See the following example of how to view epoch metrics:

def fit(model, df, param):
    for epoch in range(10):
        # ...
        hec.send({
          'event': {
             'epoch': epoch,
             'loss': 0.1234,
             'status': 'in_progress'
          }
        })
    return {"message": "model trained"}

In the Splunk platform you can use the following as an example of how to view epoch metrics:

index=ml_logs status=in_progress
| timechart avg(loss) by epoch

Example workflow

The following is an example workflow for monitoring container health:

You set up the Docker or Kubernetes environment with Splunk Connect or a Splunk Observability Cloud agent.
You launch a container:
| fit MLTKContainer algo=...
After the container launches, DSDL automatically collects logs. In DSDL, you go to Configuration, then Containers, then <container_name> to see container details and logs.
If Splunk Observability Cloud is enabled, container endpoints generate Otel traces. CPU and memory metrics flow to Splunk Observability Cloud.
If DSDL calls hec.send(...), partial training logs appear in the Splunk platform.
All data, including logs, traces, and metrics correlates for a 360 degree view.

Container monitoring guidelines

Consider the following guidelines when implementing container monitoring:

Limit log verbosity. HPC tasks can produce large logs. Use moderate logging levels.
Check the _internal index. For container startup or firewall issues, search _internal "mltk-container".
Secure observability. Use transport layer security (TLS) for container endpoints, and secure tokens for Splunk Observability.
Combine with container management. For concurrency, GPU usage, or development or production containers, see Container management and scaling.

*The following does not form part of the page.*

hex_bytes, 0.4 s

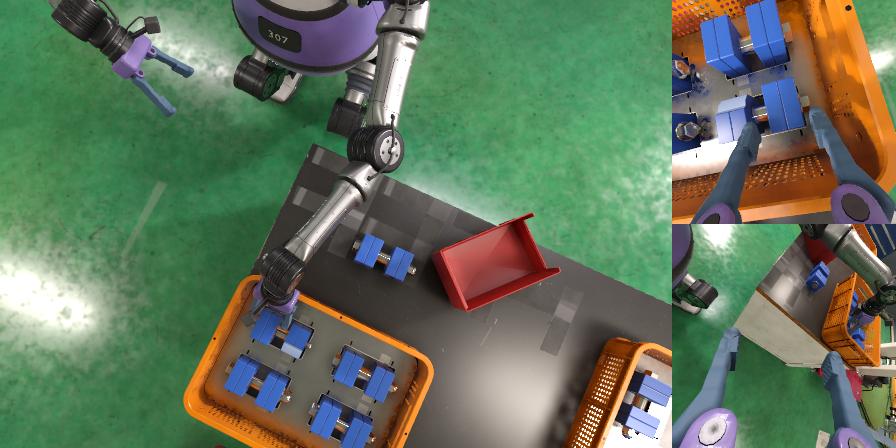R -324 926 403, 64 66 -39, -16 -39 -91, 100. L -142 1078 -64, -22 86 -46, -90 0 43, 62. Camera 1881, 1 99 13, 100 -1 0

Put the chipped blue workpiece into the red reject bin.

Troubleshooting container monitoring

See the following issues you might experience with container monitoring and how to resolve them:


Issue	How to troubleshoot
Container fails to launch	Likely caused by Docker or Kubernetes being unreachable, with a firewall setting blocking the management port. Check the `_internal` logs for "mltk-container" for network or authorization errors.
Observability is toggled on, but no Otel traces appear	Likely caused by an incorrect Splunk Observability Cloud token, or endpoint, or the container configuration is not updated. In DSDL go to Setup then Observability Settings. Confirm a valid token and endpoints. Restart the container if you make any changes.
High-performance computing (HPC) tasks with large logs are flooding your Splunk platform instance	Likely caused by overly verbose training prints or debug mode. Switch to `INFO` or `WARN` level, or only send partial logs with Splunk HTTP Event Collector (HEC).
GPU usage not recognized in Splunk Observability Cloud dashboards	Likely caused by a missing NVIDIA device plugin or GPU operator in Kubernetes or OpenShift. Check node labeling, device plugin logs, and GPU operator deployment.
HEC events missing in the Splunk platform	Likely caused by the wrong HEC token, disabled HEC, or an endpoint mismatch. Check the `_internal` logs for "Token or HEC" errors. Ensure HEC is enabled and the 443/8088 port is open.